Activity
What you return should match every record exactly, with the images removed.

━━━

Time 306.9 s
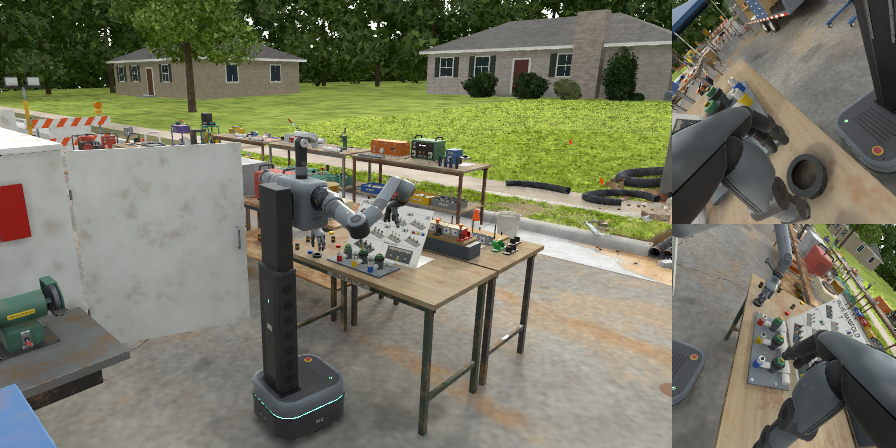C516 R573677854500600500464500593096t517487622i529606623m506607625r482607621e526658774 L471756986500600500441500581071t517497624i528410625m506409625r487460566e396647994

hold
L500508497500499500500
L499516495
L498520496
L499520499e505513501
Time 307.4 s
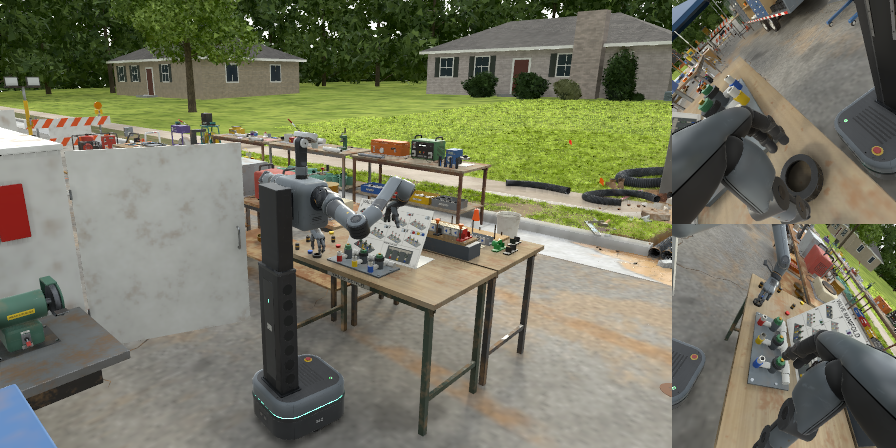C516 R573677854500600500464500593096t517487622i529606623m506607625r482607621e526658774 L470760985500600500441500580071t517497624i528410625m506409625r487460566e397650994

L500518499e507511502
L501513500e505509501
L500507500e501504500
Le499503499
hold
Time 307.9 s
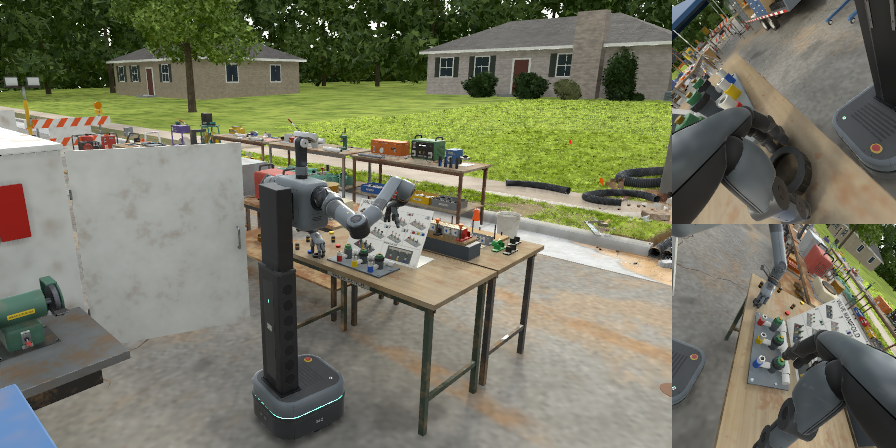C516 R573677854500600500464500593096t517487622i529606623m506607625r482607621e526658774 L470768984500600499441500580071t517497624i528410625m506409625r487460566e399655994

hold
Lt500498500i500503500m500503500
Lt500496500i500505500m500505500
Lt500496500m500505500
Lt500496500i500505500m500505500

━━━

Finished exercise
Time 306.9 s
C516 R573677854500600500464500593096t517487622i529606623m506607625r482607621e526658774 L471756986500600500441500581071t517497624i528410625m506409625r487460566e396647994

hold
L500508497500499500500
L499516495
L498520496
L499520499e505513501
Time 307.4 s
C516 R573677854500600500464500593096t517487622i529606623m506607625r482607621e526658774 L470760985500600500441500580071t517497624i528410625m506409625r487460566e397650994

L500518499e507511502
L501513500e505509501
L500507500e501504500
Le499503499
hold
Time 307.9 s
C516 R573677854500600500464500593096t517487622i529606623m506607625r482607621e526658774 L470768984500600499441500580071t517497624i528410625m506409625r487460566e399655994

hold
Lt500498500i500503500m500503500
Lt500496500i500505500m500505500
Lt500496500m500505500
Lt500496500i500505500m500505500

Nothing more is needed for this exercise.